Synthesis of highly diastereo- and enantiomerically enriched tetracarbonyl(eta(3)-allyl)iron(1+) complexes for allylic substitutions with silyl enol ethers and silyl ketene acetals

The preparation of highly diastereo- and enantiomerically enriched alkoxycarbonyl-substituted tetracarbonyl(eta(3)-allyl)iron(1+) complexes 2a-d (2a-c: 20-53%, de > 90- greater than or equal to 95% or greater; 2d: 31-40%, ee greater than or equal to 99%) by means of an auxiliary controlled complexation (aux. = 8-phenylmenthyl) of diastereo- or of enantiopure (E)-configuration enoates 1 as starting materials is reported. The nucleophilic addition of various silyl enol ethers or silyl ketene acetals 3a-e to the complexes 2a-d followed by oxidative cleavage of the carbonyliron fragment offers an efficient access to 6-oxoenoates 4 in moderate to excellent yields (five steps, 5-72%) with diastereomeric or enantiomeric excesses ranging from de > 90- greater than or equal to 95% (4a-f) or ee greater than or equal to 96- greater than or equal to 99% (4g-k) with retention of the (E)-double bond geometry.
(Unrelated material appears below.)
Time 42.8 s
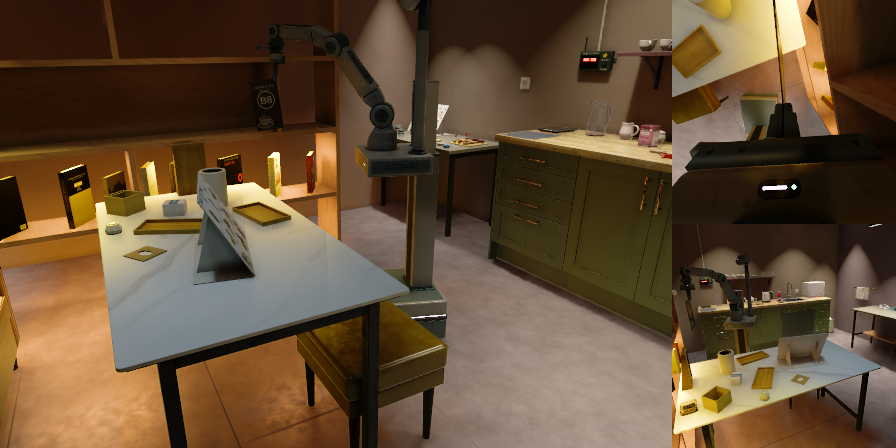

The reaction proceeds with virtually complete chirality transfer from C-O via C-Fe to C-C with retention (double inversion) of stereochemistry of the stereogenic centre with respect to the starting material 1. It has been proven that a uniform configuration of the carbon atom bearing the leaving group in 1 is essential for controlling the absolute stereochemistry during the formation of complexes of type 2 with a definite absolute configuration at the allylic position.